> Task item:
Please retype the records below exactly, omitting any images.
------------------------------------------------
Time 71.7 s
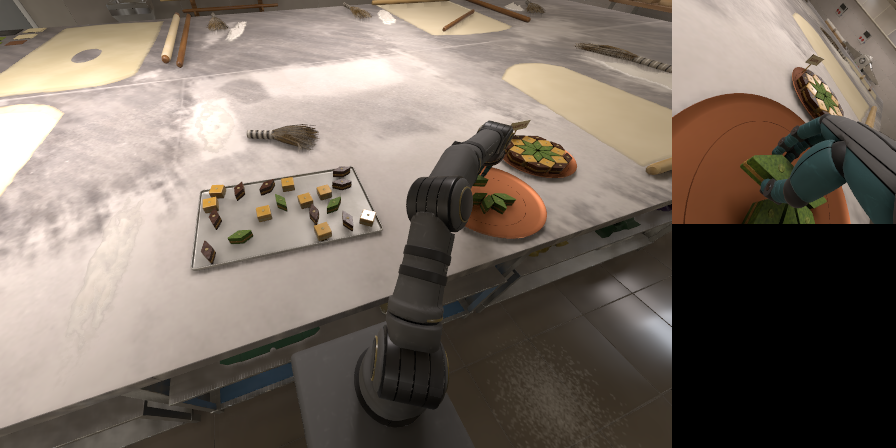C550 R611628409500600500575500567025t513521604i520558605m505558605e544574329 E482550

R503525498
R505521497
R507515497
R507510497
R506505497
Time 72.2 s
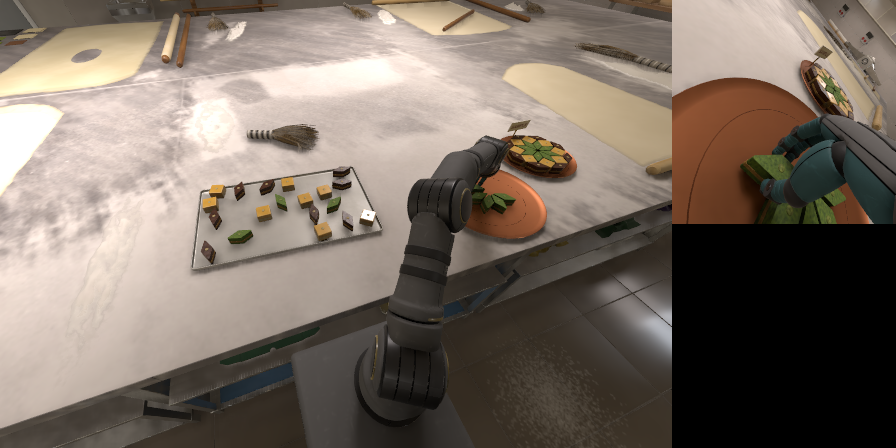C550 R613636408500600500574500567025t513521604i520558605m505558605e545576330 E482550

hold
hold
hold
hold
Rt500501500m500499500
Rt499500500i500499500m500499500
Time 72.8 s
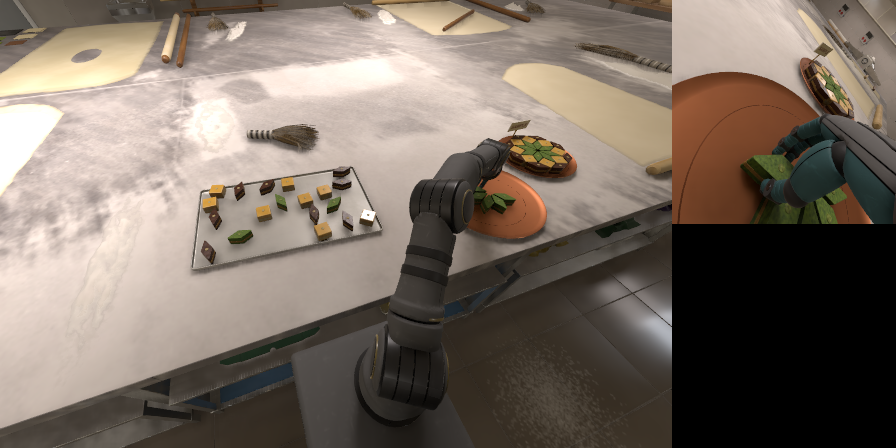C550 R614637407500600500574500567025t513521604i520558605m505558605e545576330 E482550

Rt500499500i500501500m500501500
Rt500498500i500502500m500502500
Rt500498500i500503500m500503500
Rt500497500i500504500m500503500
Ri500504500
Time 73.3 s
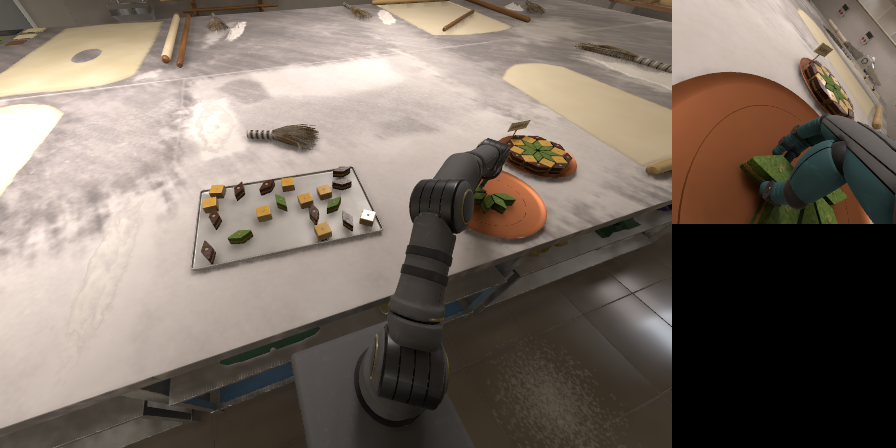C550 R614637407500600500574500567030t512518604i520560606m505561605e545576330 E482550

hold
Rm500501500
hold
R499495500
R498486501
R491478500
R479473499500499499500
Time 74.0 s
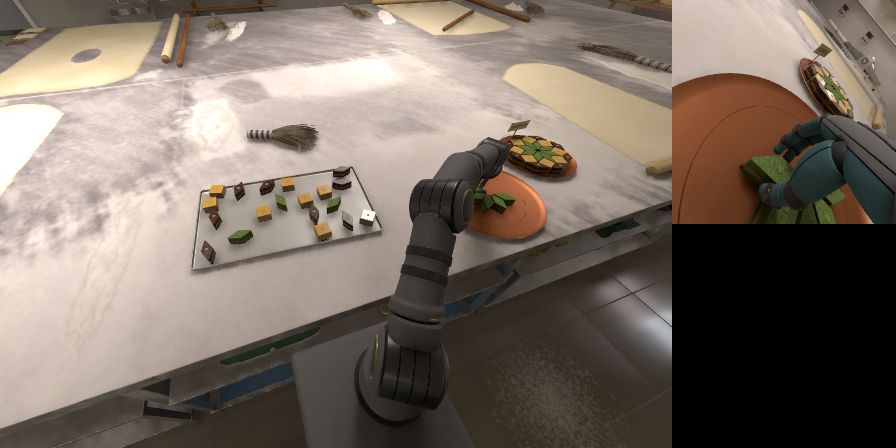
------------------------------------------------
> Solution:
Time 71.7 s
C550 R611628409500600500575500567025t513521604i520558605m505558605e544574329 E482550

R503525498
R505521497
R507515497
R507510497
R506505497
Time 72.2 s
C550 R613636408500600500574500567025t513521604i520558605m505558605e545576330 E482550

hold
hold
hold
hold
Rt500501500m500499500
Rt499500500i500499500m500499500
Time 72.8 s
C550 R614637407500600500574500567025t513521604i520558605m505558605e545576330 E482550

Rt500499500i500501500m500501500
Rt500498500i500502500m500502500
Rt500498500i500503500m500503500
Rt500497500i500504500m500503500
Ri500504500
Time 73.3 s
C550 R614637407500600500574500567030t512518604i520560606m505561605e545576330 E482550

hold
Rm500501500
hold
R499495500
R498486501
R491478500
R479473499500499499500
Time 74.0 s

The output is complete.